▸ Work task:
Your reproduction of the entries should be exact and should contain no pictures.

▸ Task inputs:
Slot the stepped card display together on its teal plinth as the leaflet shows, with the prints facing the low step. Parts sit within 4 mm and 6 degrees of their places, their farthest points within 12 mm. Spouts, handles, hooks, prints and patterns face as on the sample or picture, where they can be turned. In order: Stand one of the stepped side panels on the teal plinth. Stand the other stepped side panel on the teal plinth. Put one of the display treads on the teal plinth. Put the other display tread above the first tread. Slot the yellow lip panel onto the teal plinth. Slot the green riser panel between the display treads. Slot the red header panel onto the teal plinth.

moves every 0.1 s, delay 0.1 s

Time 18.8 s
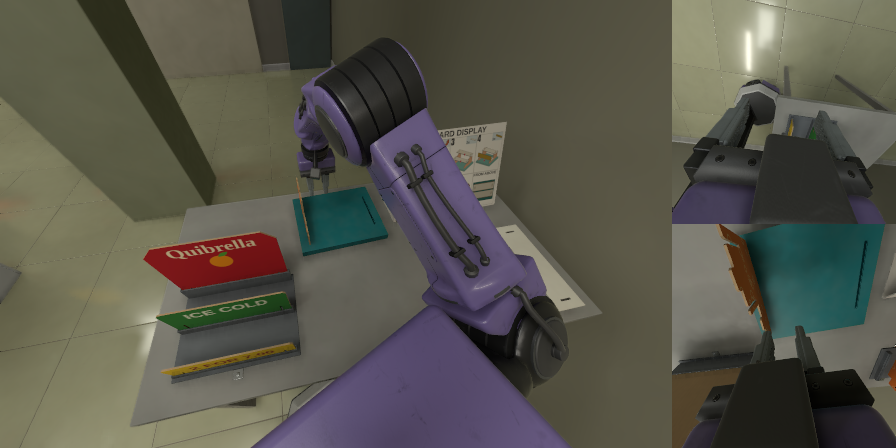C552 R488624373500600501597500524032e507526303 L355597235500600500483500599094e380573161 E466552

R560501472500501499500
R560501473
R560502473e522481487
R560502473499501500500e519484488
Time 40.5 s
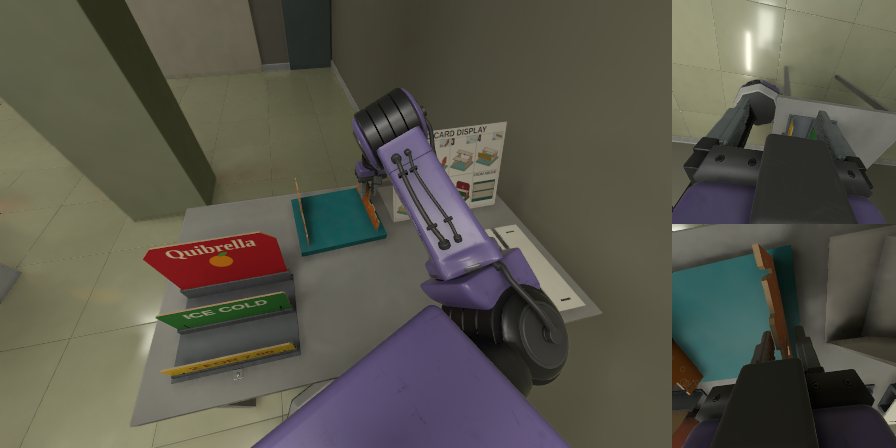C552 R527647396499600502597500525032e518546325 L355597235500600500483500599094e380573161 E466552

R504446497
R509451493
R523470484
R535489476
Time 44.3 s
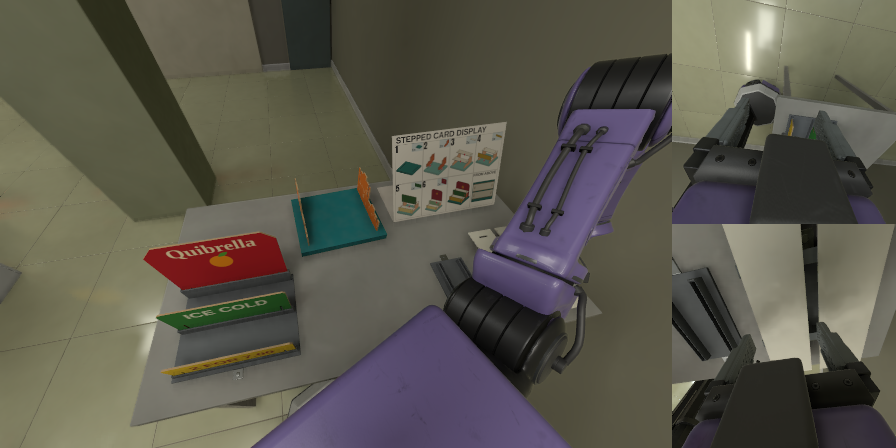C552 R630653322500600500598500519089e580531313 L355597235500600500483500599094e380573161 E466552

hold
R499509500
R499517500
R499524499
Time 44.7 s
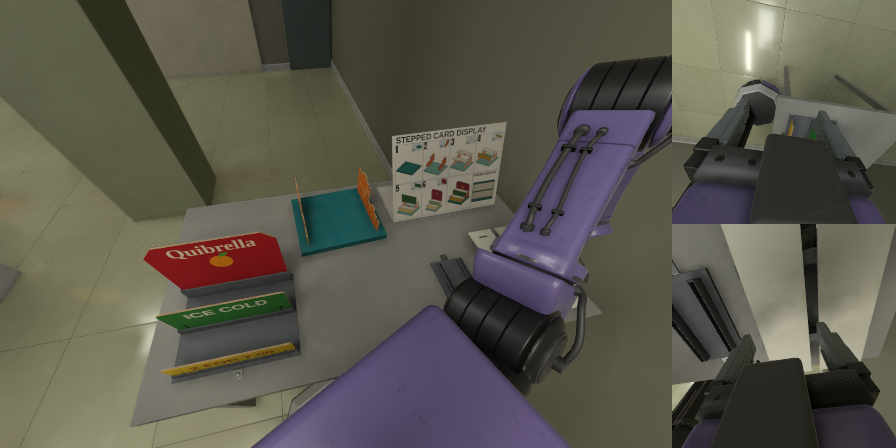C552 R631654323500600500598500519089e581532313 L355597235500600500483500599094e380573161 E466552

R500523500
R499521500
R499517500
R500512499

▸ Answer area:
Slot the stepped card display together on its teal plinth as the leaflet shows, with the prints facing the low step. Parts sit within 4 mm and 6 degrees of their places, their farthest points within 12 mm. Spouts, handles, hooks, prints and patterns face as on the sample or picture, where they can be turned. In order: Stand one of the stepped side panels on the teal plinth. Stand the other stepped side panel on the teal plinth. Put one of the display treads on the teal plinth. Put the other display tread above the first tread. Slot the yellow lip panel onto the teal plinth. Slot the green riser panel between the display treads. Slot the red header panel onto the teal plinth.

moves every 0.1 s, delay 0.1 s

Time 18.8 s
C552 R488624373500600501597500524032e507526303 L355597235500600500483500599094e380573161 E466552

R560501472500501499500
R560501473
R560502473e522481487
R560502473499501500500e519484488
Time 40.5 s
C552 R527647396499600502597500525032e518546325 L355597235500600500483500599094e380573161 E466552

R504446497
R509451493
R523470484
R535489476
Time 44.3 s
C552 R630653322500600500598500519089e580531313 L355597235500600500483500599094e380573161 E466552

hold
R499509500
R499517500
R499524499
Time 44.7 s
C552 R631654323500600500598500519089e581532313 L355597235500600500483500599094e380573161 E466552

R500523500
R499521500
R499517500
R500512499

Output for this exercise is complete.